Everything We Touch in Dubai
The most recent version of Paula Zuccotti’s series, a pop-up installation during the Dubai Design Week, highlighted the city’s position as a cross-cultural hub
While Paula Zuccotti was in Dubai, setting up the objects for the most recent iteration of her Everything We Touch series, people in her native Argentina were engaged in a heated debate about mate. The tea and its container were the throwaway subjects of a viral WhatsApp audio message from a woman who complained about her neighbours’ intake of a drink so widespread it’s almost a national cliché. And yet, here was the “cheta del Nordelta” —the posh lady from the Nordelta— politically charging what was previously thought to be a social leveller.
Even everyday objects have a lot to say depending on who owns them.

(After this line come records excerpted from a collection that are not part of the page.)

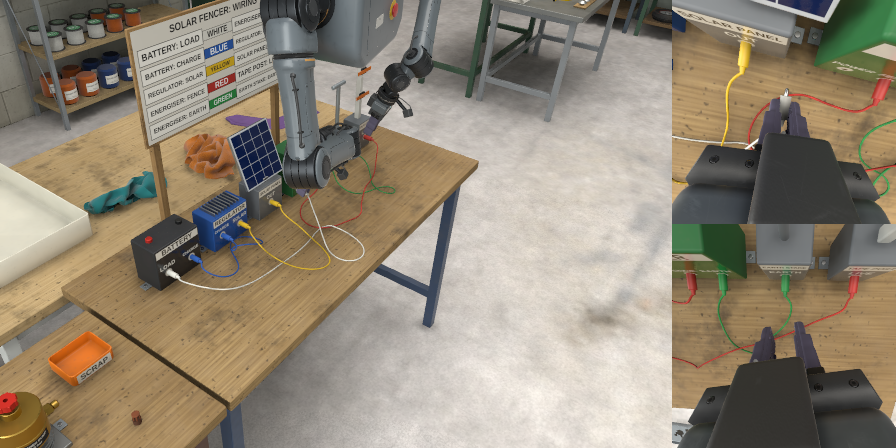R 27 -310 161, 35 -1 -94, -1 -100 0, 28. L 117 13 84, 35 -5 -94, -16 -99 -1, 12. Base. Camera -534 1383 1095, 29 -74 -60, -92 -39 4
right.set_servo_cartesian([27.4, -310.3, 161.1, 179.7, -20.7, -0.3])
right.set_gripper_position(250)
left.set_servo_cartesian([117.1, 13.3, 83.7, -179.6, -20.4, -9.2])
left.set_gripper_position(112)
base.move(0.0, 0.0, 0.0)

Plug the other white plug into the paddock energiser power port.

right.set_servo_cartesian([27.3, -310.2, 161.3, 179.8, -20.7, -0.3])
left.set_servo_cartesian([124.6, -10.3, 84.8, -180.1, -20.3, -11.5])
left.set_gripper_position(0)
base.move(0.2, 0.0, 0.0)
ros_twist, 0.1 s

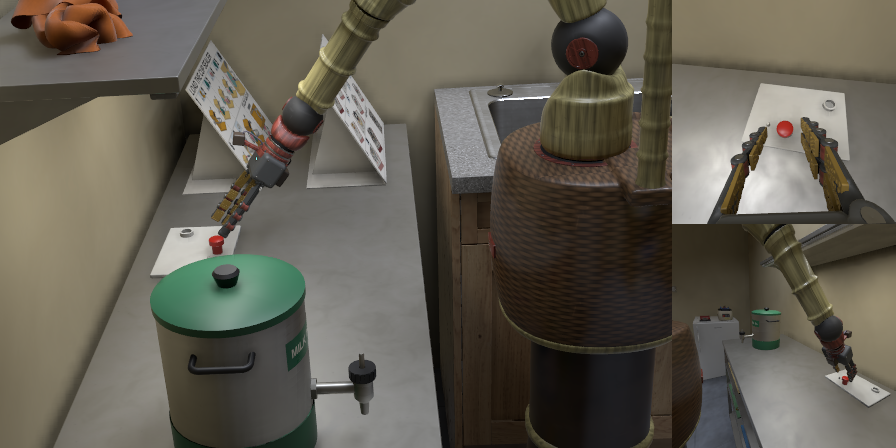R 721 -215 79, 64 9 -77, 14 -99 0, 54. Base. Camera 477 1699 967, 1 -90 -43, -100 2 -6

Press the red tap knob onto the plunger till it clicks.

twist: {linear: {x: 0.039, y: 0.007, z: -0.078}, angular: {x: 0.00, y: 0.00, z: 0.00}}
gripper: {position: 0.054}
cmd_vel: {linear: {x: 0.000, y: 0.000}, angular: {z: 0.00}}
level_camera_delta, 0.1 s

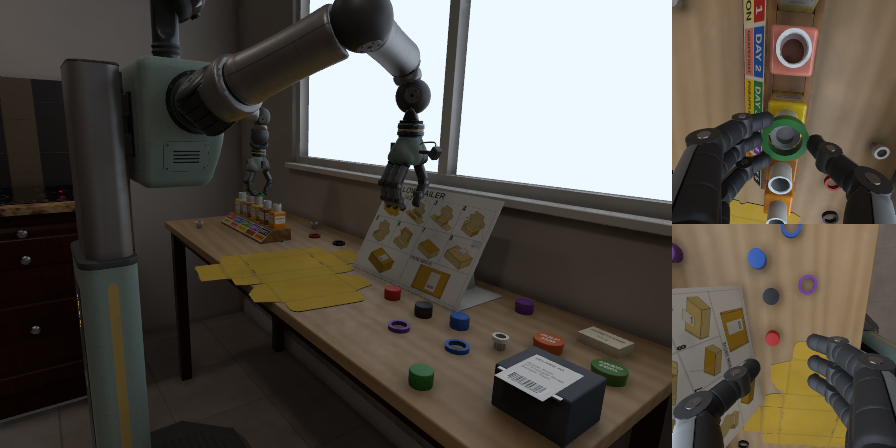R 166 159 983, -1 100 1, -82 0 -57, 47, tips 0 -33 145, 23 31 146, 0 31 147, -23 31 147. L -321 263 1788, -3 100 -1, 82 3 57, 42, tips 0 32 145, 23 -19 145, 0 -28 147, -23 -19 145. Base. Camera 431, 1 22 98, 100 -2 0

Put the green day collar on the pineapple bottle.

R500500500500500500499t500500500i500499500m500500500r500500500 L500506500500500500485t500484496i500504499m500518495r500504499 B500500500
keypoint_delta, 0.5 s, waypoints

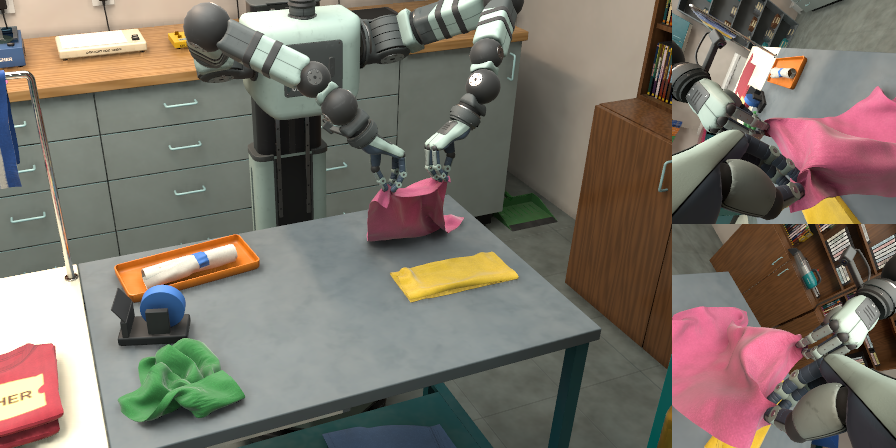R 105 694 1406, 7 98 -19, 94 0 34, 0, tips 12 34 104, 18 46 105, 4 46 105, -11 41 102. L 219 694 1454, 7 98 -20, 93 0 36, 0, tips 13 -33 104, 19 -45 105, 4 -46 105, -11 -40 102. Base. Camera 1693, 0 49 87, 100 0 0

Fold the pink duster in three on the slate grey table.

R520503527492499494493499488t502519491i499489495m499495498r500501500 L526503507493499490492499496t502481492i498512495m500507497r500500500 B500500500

That’s been the basis of the Everything We Touch photo series, which Zuccotti started in her adoptive hometown of London. By documenting the items that people all over the world come in contact with in 24 hours, she hoped to find uncomplicated ways to explain our complicated motivations, weaknesses and sources of joy. “These objects are a window into someone else’s lives,” she explains. “The objects act as storytellers in their own right, and while you are trying to piece together a day in someone’s life by reconstructing their physical footprint you learn about their needs, their desires, their beliefs, their hopes and sometimes their fears via the things they come in touch with.”

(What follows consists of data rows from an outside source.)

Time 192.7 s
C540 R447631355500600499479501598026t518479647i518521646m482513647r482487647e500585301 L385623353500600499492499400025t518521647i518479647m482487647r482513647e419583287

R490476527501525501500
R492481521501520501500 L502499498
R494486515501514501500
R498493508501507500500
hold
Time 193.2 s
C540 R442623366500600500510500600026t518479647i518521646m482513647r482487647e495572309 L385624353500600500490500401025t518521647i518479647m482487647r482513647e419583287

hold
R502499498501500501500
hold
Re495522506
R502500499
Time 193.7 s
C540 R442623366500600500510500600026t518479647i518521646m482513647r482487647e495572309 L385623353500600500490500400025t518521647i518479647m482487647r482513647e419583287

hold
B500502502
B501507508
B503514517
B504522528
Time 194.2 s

For the Dubai Design Week, Zuccotti created a pop-up live installation, documenting the lives of locals both UAE and foreign born —understandable, with the ratio of expatriates to Emiratis in the country being around 4:1.
There are the objects lent by Yosor, a 37-year-old Iraqi who works in the DDFC Dubai Design Fashion Council and reads Mitch Albom. In the image containing the possesions of Jagjet, a 28-year-old from India who works at a transportation company, the neon yellow of a safety vest is overshadowed by the presence of sporting items. 21-year-old Mariam, born in Abu Dhabi, makes English-inspired dresses for girls and still uses a rotary phone. The chef and founder of the Cuisine Uno restaurant, John from the Philippines, pays as much attention to wine as he does to pie charts —and apparently commits the chef crime of eating Weetabix for breakfast.
“From work tools to sports equipment, from clothing to beauty and grooming, from food to medicines to vitamins, from religious items to rituals and customs, the photos talk about the multiculturalism and the fabric of everyday lives in Dubai,” explained the researcher. It’s a deceptively simple but surprisingly enlightening way to make sense of the bits of ourselves we place in the things we consume.
In the meantime, Zuccotti is busy finishing her documentary on the project, which took her from Tokyo to Madrid, from Arizona to London. It features the experiences of some of her previous participants, with side notes from design, history and anthropology experts —what she calls a form of “future archeology.” Wonder what future archeology would make of her Dubai series, shot at a place and time of ebullient and yet intricate growth?